But, in 1965: The Most Revolutionary Year in Music, Andrew Grant Jackson makes a good case for a single year being the major turning point in terms of popular music. It was the year Dylan went electric, and the Beatles took on a greater maturity lyrically with Rubber Soul and broadened their sonic palette with the sitar of “Norwegian Wood” and the string quartet of “Yesterday.” It’s when the Supremes and the rest of the Motown roster really took off. When John Coltrane released A Love Supreme, and when the Byrds, Simon and Garfunkel and others blended folk and rock.

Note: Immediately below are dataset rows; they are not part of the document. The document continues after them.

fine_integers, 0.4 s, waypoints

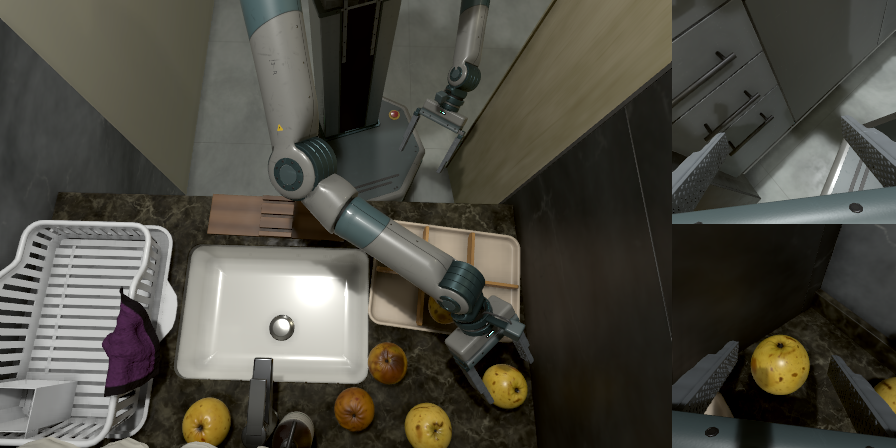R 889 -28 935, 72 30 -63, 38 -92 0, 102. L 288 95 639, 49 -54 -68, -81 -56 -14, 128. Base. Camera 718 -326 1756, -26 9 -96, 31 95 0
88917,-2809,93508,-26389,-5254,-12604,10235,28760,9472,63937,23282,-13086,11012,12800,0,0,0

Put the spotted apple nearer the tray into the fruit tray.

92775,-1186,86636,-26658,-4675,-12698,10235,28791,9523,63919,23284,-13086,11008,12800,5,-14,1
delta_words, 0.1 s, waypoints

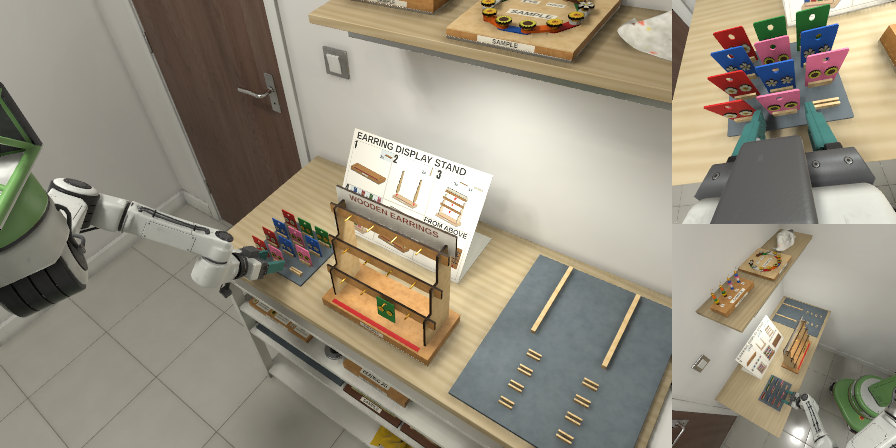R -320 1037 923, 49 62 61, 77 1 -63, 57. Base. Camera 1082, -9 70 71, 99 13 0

Andrew Grant Jackson surveys all these dramatic developments chronologically and geographically in 1965: The Most Revolutionary Year in Music (Thomas Dunne Books), dropping into Los Angeles, London, New York, Detroit, Nashville, Bakersfield and other locales to check in with key artists and describes the music they are creating and how its unlike anything that came before. Along the way, he also describes the political social events of the time: Selma, the riots in Watts and on the Sunset Strip, the Pill and the mini-skirt, the antics of Ken Kesey and the Merry Pranksters and our growing entrenchment in Vietnam.

Occasionally, these political and social asides sweep Jackson away and he writes more about social history than the music. He spends quite a bit of time during 1965: The Most Revolutionary Year in Music (Thomas Dunne Books) on Kesey, for example, without mentioning the Pranksters attended a Beatles concert that year. And he spends quite a bit of time on the classic Peanuts Christmas special, first broadcast that season. Apart from the great score by Vince Guaraldi, the show didn’t have much impact on pop music of the day.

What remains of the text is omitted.